Quarto de Despejo: Diário de uma Favelada
Livro de estreia da autora foi o que lhe rendeu a fama
e a importância em nossa literatura. Escrito em papéis que coletava dos lixos e das ruas da metrópole, separados entre os outros materiais recicláveis que garantiam seu parco sustento, Quarto de Despejo é um compilado dos diários da vida de Carolina, e reverbera em suas páginas a dureza da fome, o cheiro do lixo, a existência de tantos brasileiros que vivem em meio à miséria e aos dejetos:
“Quando estou na cidade tenho a
impressão que estou na sala de visita com seus lustre de cristais, seus tapetes de viludo, almofadas de sitim. E quando estou na favela tenho a impressão que sou um objeto fora de uso, digno de estar num quarto de despejo” (JESUS, Carolina Maria de. Quarto de Despejo, 1960, p.37). Ao quarto de despejo se destina tudo aquilo que não se quer mais, aquilo que se afasta dos olhos, que é descartável, indesejado.

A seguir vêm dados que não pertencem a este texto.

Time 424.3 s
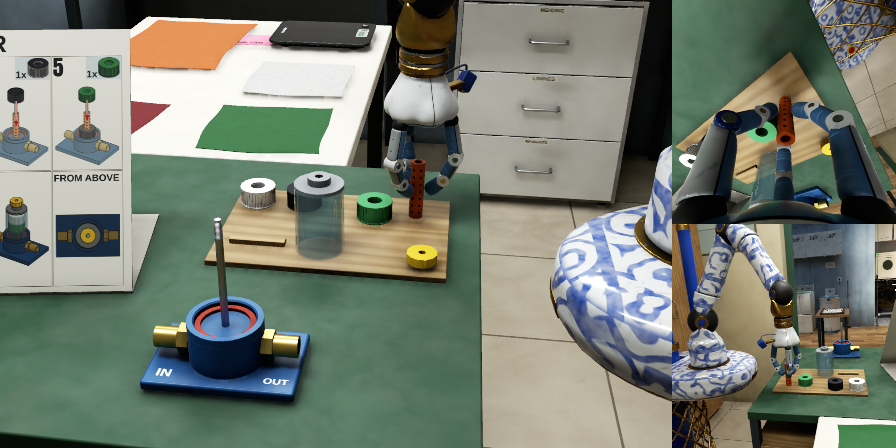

O livro revela ao leitor as condições degradantes de quem vive das sobras, num contexto de extrema pobreza na favela do Canindé, onde humanos conviviam com ratos e abutres, e o rio Tietê, muito próximo, tantas vezes inundava os barracos com lixo e dejetos.
A sujeira é um tema constante, junto com a pobreza,
a fome e o racismo: sem dinheiro nem para comprar sabão, Carolina expõe o preconceito existente dentro da favela – um dos moradores chama-a de “preta imunda e vagabunda” – desfazendo, entre muitos outros exemplos, o estereótipo do favelado unido e fraterno. Para Carolina Maria de Jesus não existia solidariedade na favela.
Ela mesma sentia-se superior por guardar entre seus
pertences livros como: Os Miseráveis de Victor Hugo; Éramos Seis, de Leandro Dupré e; Primaveras de Casimiro de Abreu. Ela acreditava vingar-se de seus vizinhos: porque era preta, favelada e miserável, mas escritora.
“Eu sou negra, a fome é amarela e dói muito (...). E assim
no dia 13 de maio eu lutava contra a escravatura atual – a fome!”, diz a autora. A luta constante para conseguir dar de comer aos filhos e alimentar se repete incessantemente, dividindo espaço com os acontecimentos da favela: a prostituição, os efeitos destruidores do álcool, a constante violência de homens que espancam suas esposas e o quanto essas mesmas esposas espancadas criticavam Carolina por esta não querer se casar.
Quarto de Despejo tornou-se um Best Seller,
ultrapassando a venda de 10 mil exemplares em uma semana, tendo oito edições no ano de seu lançamento. Foi traduzido para 16 idiomas, publicado em 46 países e é um importante meio de denúncia de um Brasil extremamente desigual, uma tentativa literária de escapar a condições de vida sem o mínimo necessário para a sobrevivência, retrato lúcido de um país racista, esfomeado e sombrio, que não aparecia na grande mídia
Depois de mais de 60 anos da primeira edição de
Quarto de Despejo, parece que os males da favela do Canindé apenas aumentaram de tamanho!